For this tutorial, we’re going to use Facebook’s Flava multimodal transformer. You can use any other multimodal transformer from Hugging Face, if you’d like. The general implementation concept remains the same.

The following script imports the Flava model and preprocessor.

flava_model = FlavaModel.from_pretrained("facebook/flava-full")
processor = AutoProcessor.from_pretrained("facebook/flava-full")
device = torch.device('cuda' if torch.cuda.is_available() else 'cpu')

Next, we will define the MultimodalDataset class, which inherits from the torch.utils.data.Dataset class.

The __getitem__() method of the MultimodalDataset class is the most important as it contains the logic for merging and converting the text and image information in the dataset to the Flava model compliant format.

In the __getitem__() method, we pass the meme text and image to the text and images attributes of the Flava processor class we imported earlier.

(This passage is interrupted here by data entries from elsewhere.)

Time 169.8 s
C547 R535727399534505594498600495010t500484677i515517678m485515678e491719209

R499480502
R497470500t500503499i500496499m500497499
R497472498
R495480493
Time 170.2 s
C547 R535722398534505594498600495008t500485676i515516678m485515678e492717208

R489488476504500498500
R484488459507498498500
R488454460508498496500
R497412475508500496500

The processor returns input_ids, token_type_ids, attention_mask, and pixel_values. These values are used as inputs to the Flava model.

class MultimodalDataset(Dataset):
    def __init__(self, data):
        self.data = data
        self.max_length = 128

    def __len__(self):
        return len(self.data)

    def __getitem__(self, index):
        text = self.data.iloc[index]["text_corrected"]
        image_path = self.data.iloc[index]["image_path"]
        image = Image.open(image_path).convert("RGB")

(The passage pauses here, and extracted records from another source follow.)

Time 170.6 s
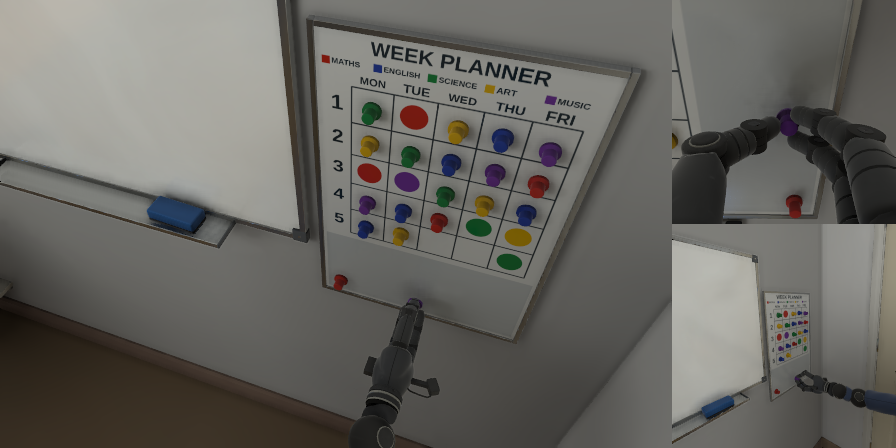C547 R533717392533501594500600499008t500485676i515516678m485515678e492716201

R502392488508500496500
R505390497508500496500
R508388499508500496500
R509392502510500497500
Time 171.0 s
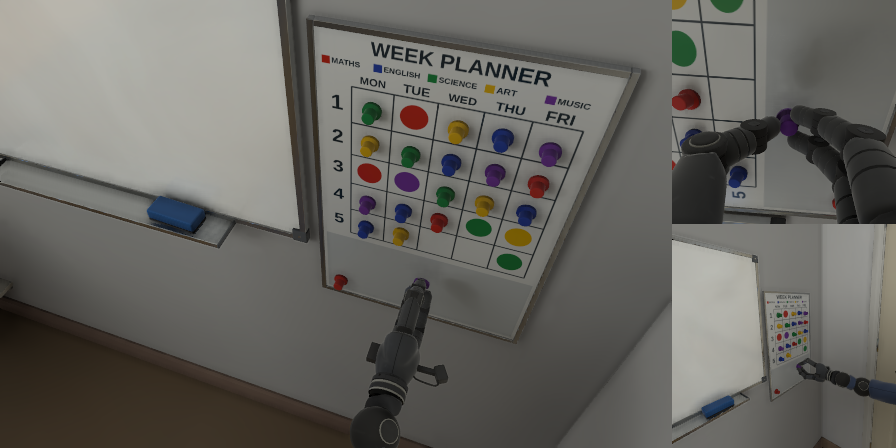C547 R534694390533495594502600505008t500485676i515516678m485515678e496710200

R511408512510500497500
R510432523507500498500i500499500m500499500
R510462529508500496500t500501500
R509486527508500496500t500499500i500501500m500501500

        labels = self.data.iloc[index][['overall_sentiment']].values.astype(int)

        inputs = processor(text = text,
                   images= image,
                   return_tensors="pt",
                   padding=True
                   )

        input_ids = inputs['input_ids'][0]
        token_type_ids =  inputs['token_type_ids'][0]
        attention_mask = inputs['attention_mask'][0]
        pixel_values =  inputs['pixel_values'][0]

        input_ids = nn.functional.pad(input_ids, (0, self.max_length - input_ids.shape[0]), value=0)
        token_type_ids = nn.functional.pad(token_type_ids, (0, self.max_length - token_type_ids.shape[0]), value=0)
        attention_mask = nn.functional.pad(attention_mask, (0, self.max_length - attention_mask.shape[0]), value=0)

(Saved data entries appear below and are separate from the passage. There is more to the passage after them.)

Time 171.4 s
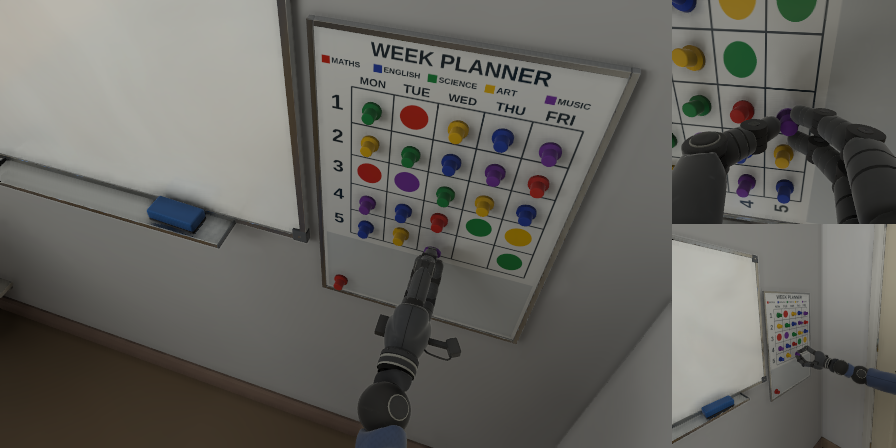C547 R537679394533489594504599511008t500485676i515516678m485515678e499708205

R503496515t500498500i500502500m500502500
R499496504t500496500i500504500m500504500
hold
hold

        return input_ids, token_type_ids, attention_mask, pixel_values , torch.tensor(labels)

We can now use the MultimodalDataset class to create the PyTorch datasets for train_dataset, test_data, and val_dataset dataframes.

We can also create data loader objects that can provide batches of data to our model. The code for creating the datasets and the data loaders is as follows:

train_dataset = MultimodalDataset(train_data)
test_dataset = MultimodalDataset(test_data)
val_dataset = MultimodalDataset(valid_data)

batch_size = 16

train_loader = DataLoader(train_dataset, batch_size=batch_size, shuffle=True)
test_loader = DataLoader(test_dataset, batch_size=batch_size, shuffle=False)
val_loader = DataLoader(val_dataset, batch_size=batch_size, shuffle=False)

Now that we have created the datasets and the data loaders, we can fine-tune the multimodal Flava transformer.

Creating and Fine-Tuning a Multimodal Classifier

Creating and fine-tuning a multimodal classification model in PyTorch is similar to creating any other model. You have to make a PyTorch model that inherits from the nn.Module class. You define the model layers in the __init__() method and the training logic in the forward() method.

We create a sequential model whose first layer is the multimodal Flava model we imported. The input_ids, token_type_ids, attention_mask, and pixel_values, returned by the data loaders are passed as inputs to the Flava model.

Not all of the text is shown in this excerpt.